The solution here is to just, get into the habit of only sending tabs after noon or so.

Another little improvement I added was a bit of randomization. I am not really worried about “detection,” but it’s easy to avoid by simply, adjusting the 5-minute timer to be random movement between 4 and 5 minutes, as well as randomizing what the movement is a bit.  I also added a bit of correction if the player moves too far away from the starting position.
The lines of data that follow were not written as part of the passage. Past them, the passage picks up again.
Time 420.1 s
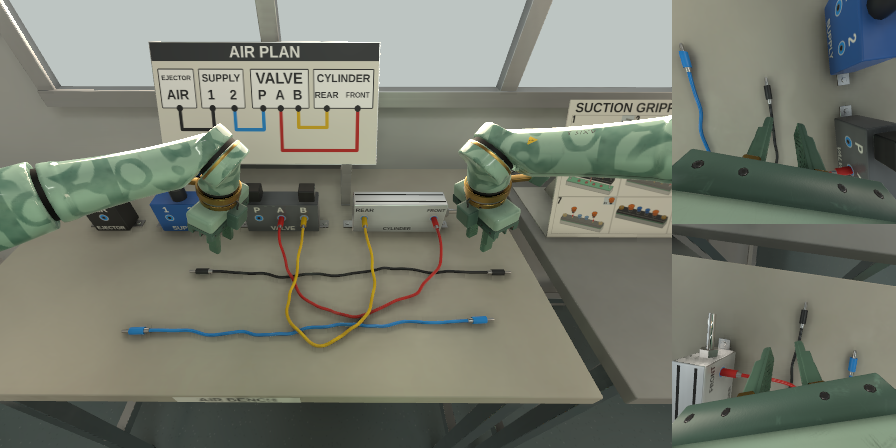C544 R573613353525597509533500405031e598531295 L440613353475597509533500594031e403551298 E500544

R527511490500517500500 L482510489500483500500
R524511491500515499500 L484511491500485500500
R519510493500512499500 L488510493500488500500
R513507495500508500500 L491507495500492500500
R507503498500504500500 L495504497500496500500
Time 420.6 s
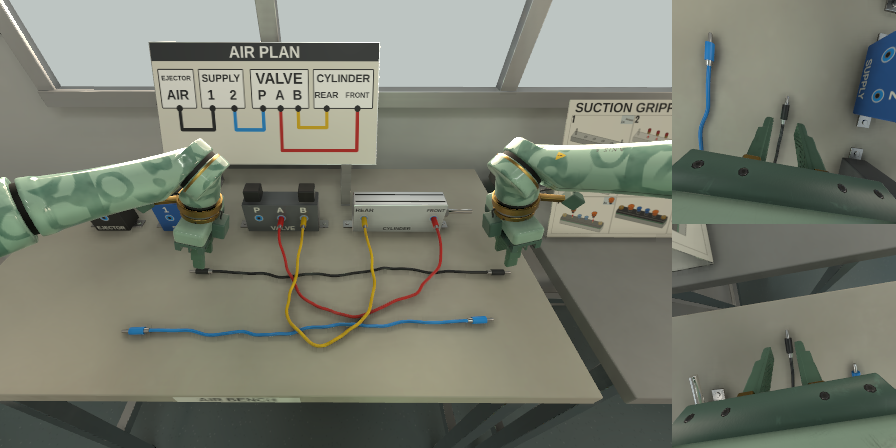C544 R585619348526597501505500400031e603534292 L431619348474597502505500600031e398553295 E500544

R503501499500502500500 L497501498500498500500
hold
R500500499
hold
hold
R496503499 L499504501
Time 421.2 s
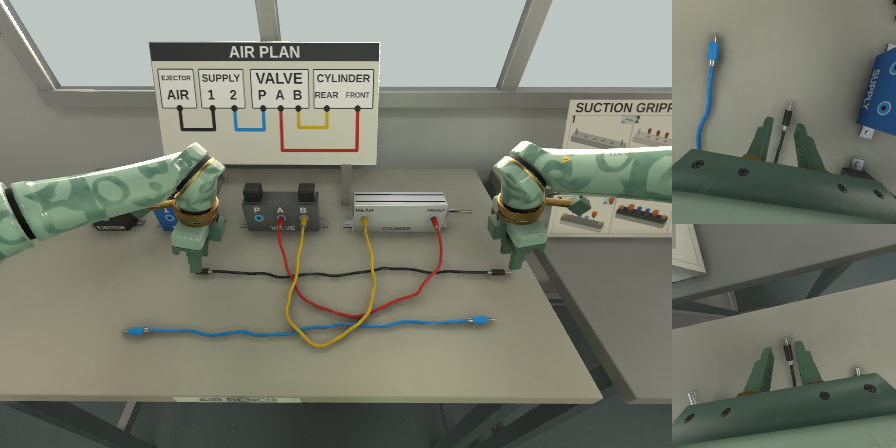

Anyway, the script below is the completed script.

import time
import random

import board
import digitalio
import usb_hid
## Aquired from https://github.com/adafruit/Adafruit\_CircuitPython\_HID
from adafruit_hid.keyboard import Keyboard
from adafruit_hid.keyboard_layout_us import KeyboardLayoutUS
from adafruit_hid.keycode import Keycode

time.sleep(1)
keyboard = Keyboard(usb_hid.devices)
keyboard_layout = KeyboardLayoutUS(keyboard)  # We're in the US :)
led = digitalio.DigitalInOut(board.LED)
led.direction = digitalio.Direction.OUTPUT
total_runs = 0
running = True
# This is the choices for keys to randomly choose from, this is standard WASD
# This could be changed to be whatever to choose from.
keyOptions = ["w","a","s","d"," "]
# "Starting position" is set to 0,0
position = [0,0]

while running:
    # Turn the LED on while doing things
    led.value = True
    
    # Randomly choose 20-50 as an amount of key presses to do
    howMany = random.randint(20, 50)

    for i in range(howMany):
        # For however many key presses, pick a random one and press it
        nextKey = random.choice(keyOptions)
        keyboard_layout.write(nextKey)
        time.sleep(1)
        # This incriments the position above from 0,0 to track how far from start.
        # This whole section could be omitted if movement can be unconstrained
        if nextKey == "w":
            position[1] +=1
        if nextKey == "s":
            position[1] -=1
        if nextKey == "a":
            position[0] +=1
        if nextKey == "d":
            position[0] -=1
        
        # If we get too far in one direction, correct it by moving back to 0.
        if position[0] >= 10:
            keyboard_layout.write(ssssssssss)
        if position[0] <= -10:
            keyboard_layout.write(aaaaaaaaaa)
        if position[1] >= 10:
            keyboard_layout.write(dddddddddd)
        if position[1] <= -10:
            keyboard_layout.write(aaaaaaaaaa)

    led.value = False
    time.sleep(0.1)
    keyboard.release_all()
    # Sleep a random number of seconds between 200 and 300 seconds
    nextSleep = random.randint(200, 300)
    time.sleep(nextSleep)

    # Incriment how many runs have been done
    total_runs = total_runs+1

    # If the total runs is too many, break the loop and essentially "stop".